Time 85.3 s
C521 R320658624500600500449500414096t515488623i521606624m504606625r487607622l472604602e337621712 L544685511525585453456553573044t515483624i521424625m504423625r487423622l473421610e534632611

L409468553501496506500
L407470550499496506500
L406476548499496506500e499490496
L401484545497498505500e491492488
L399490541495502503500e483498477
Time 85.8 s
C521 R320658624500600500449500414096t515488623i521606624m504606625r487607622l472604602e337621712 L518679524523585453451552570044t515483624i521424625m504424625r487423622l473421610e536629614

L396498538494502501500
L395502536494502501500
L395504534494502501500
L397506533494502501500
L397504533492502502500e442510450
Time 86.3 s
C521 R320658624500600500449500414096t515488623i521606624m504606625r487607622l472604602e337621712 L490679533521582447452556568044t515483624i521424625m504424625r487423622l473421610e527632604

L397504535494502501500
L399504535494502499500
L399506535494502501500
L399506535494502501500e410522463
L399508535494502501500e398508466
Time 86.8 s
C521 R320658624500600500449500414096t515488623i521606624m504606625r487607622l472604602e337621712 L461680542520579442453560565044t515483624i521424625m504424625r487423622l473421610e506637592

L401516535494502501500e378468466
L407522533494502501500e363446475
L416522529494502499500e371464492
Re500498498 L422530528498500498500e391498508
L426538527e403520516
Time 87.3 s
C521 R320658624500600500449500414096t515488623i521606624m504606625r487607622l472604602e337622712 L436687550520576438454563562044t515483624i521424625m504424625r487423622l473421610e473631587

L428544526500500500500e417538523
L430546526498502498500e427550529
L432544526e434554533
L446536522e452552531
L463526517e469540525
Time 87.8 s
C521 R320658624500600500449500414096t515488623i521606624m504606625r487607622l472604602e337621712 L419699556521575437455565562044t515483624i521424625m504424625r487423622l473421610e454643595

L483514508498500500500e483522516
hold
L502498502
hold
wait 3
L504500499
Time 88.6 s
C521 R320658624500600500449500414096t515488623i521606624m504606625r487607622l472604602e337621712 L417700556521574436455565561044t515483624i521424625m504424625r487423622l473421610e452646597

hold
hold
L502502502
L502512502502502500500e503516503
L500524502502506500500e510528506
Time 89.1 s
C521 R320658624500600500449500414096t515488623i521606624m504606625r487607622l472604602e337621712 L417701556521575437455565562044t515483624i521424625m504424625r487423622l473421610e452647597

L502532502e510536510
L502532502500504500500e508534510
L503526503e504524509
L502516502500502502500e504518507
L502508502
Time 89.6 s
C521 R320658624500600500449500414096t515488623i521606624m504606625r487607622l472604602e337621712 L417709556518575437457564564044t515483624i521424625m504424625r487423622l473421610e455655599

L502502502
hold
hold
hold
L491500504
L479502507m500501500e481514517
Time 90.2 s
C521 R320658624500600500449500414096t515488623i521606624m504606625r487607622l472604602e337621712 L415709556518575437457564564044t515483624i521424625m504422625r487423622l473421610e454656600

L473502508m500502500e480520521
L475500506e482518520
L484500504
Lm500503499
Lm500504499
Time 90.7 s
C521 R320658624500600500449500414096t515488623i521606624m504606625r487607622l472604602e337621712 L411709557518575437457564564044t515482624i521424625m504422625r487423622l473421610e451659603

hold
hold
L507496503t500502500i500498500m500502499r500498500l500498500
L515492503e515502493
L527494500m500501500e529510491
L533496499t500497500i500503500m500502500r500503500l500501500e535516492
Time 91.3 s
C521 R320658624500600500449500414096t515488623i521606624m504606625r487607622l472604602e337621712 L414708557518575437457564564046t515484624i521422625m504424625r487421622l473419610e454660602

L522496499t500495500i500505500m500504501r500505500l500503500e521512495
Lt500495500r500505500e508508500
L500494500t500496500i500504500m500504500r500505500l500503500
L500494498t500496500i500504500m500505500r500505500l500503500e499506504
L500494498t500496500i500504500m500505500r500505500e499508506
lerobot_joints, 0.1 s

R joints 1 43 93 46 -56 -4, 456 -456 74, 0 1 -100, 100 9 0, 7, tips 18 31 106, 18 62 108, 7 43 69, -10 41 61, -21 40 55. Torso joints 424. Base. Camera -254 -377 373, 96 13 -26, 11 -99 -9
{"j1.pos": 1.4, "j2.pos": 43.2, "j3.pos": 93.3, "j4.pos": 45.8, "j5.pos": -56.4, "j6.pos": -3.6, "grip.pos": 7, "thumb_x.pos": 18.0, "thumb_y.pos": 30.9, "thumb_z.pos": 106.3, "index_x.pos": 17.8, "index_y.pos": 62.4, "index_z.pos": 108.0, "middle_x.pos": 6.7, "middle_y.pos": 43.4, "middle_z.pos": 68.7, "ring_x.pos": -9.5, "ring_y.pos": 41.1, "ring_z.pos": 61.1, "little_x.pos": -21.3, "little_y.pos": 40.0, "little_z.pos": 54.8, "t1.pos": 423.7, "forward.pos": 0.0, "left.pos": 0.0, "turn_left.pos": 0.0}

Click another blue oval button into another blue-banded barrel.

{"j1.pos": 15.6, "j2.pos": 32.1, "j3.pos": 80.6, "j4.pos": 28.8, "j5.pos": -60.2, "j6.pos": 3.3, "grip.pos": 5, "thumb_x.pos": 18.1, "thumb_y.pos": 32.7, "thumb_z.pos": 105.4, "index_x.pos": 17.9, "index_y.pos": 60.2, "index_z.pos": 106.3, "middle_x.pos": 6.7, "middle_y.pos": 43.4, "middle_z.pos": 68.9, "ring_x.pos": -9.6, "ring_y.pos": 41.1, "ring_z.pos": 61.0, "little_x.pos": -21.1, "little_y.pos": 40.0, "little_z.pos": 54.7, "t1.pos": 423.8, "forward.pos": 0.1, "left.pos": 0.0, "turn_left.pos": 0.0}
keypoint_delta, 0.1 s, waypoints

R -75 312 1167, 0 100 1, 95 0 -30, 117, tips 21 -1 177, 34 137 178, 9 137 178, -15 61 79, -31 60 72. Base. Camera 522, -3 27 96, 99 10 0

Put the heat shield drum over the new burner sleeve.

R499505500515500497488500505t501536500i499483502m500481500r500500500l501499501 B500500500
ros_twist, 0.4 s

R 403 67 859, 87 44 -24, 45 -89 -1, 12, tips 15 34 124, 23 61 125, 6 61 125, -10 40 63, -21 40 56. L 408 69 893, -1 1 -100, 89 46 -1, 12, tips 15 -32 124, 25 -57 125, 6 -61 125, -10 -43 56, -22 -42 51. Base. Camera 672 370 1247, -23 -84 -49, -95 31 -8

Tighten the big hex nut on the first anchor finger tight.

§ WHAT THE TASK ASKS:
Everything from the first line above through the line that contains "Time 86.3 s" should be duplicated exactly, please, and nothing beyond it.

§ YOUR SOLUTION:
Time 85.3 s
C521 R320658624500600500449500414096t515488623i521606624m504606625r487607622l472604602e337621712 L544685511525585453456553573044t515483624i521424625m504423625r487423622l473421610e534632611

L409468553501496506500
L407470550499496506500
L406476548499496506500e499490496
L401484545497498505500e491492488
L399490541495502503500e483498477
Time 85.8 s
C521 R320658624500600500449500414096t515488623i521606624m504606625r487607622l472604602e337621712 L518679524523585453451552570044t515483624i521424625m504424625r487423622l473421610e536629614

L396498538494502501500
L395502536494502501500
L395504534494502501500
L397506533494502501500
L397504533492502502500e442510450
Time 86.3 s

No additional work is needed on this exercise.